U.S. airlines and small-jet owners have joined forces to lobby for $4 billion in economic-stimulus aid, setting aside a two-year dispute over air-traffic control costs.

Nine Washington-area trade groups representing carriers, plane users such as PepsiCo Inc., and manufacturers including Boeing Co. are seeking aid to advance the government’s so-called Next Generation overhaul of air-traffic control technology. They say they want to ensure lawmakers don’t overlook aviation in the $775 billion stimulus plan proposed by President-elect Barack Obama.

“There’s recognition amongst all of us that the only way we’re going to move NextGen is if we’re united,” said Sharon Pinkerton, vice president for government affairs at the Air Transport Association, in an interview.

Those groups include the Air Transport Association, Regional Airline Association, Aircraft Owners and Pilots Association, Aerospace Industries Association, National Business Aviation Association, Cargo Airline Association, Nationa Air Carriers Association, National Air Transportation Association, and the General Aviation Manufacturers Association.

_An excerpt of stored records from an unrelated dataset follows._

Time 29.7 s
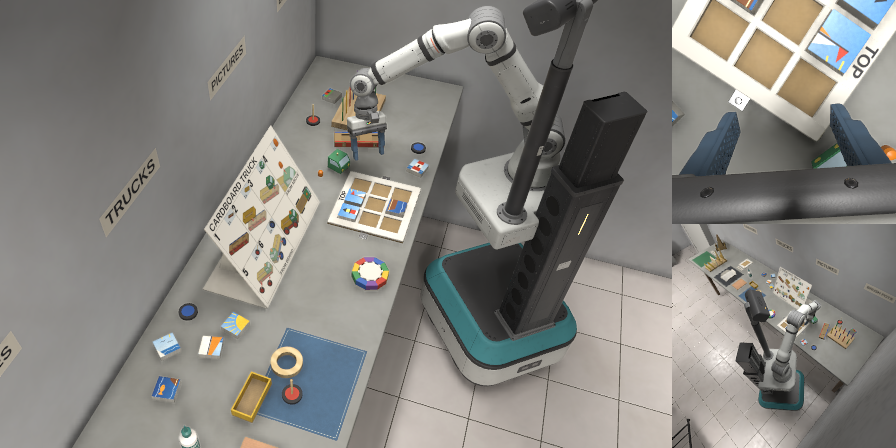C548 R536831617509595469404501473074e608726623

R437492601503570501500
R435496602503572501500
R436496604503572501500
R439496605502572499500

In speaking about a possible stimulus package last week, American Airlines CEO Gerard Arpey told reporters he felt his industry should benefit. From the Fort Worth Star-Telegram:

“I would like to think that the airline industry would merit a great deal of attention,” [Arpey] said. Airlines, rocked by skyrocketing fuel costs through the summer, were subsequently faced with an economic slowdown that has curtailed demand.
“We seem to have experienced an almost seamless transition in which our fuel cost crisis has been replaced by a potential air travel demand crisis,” Arpey told reporters.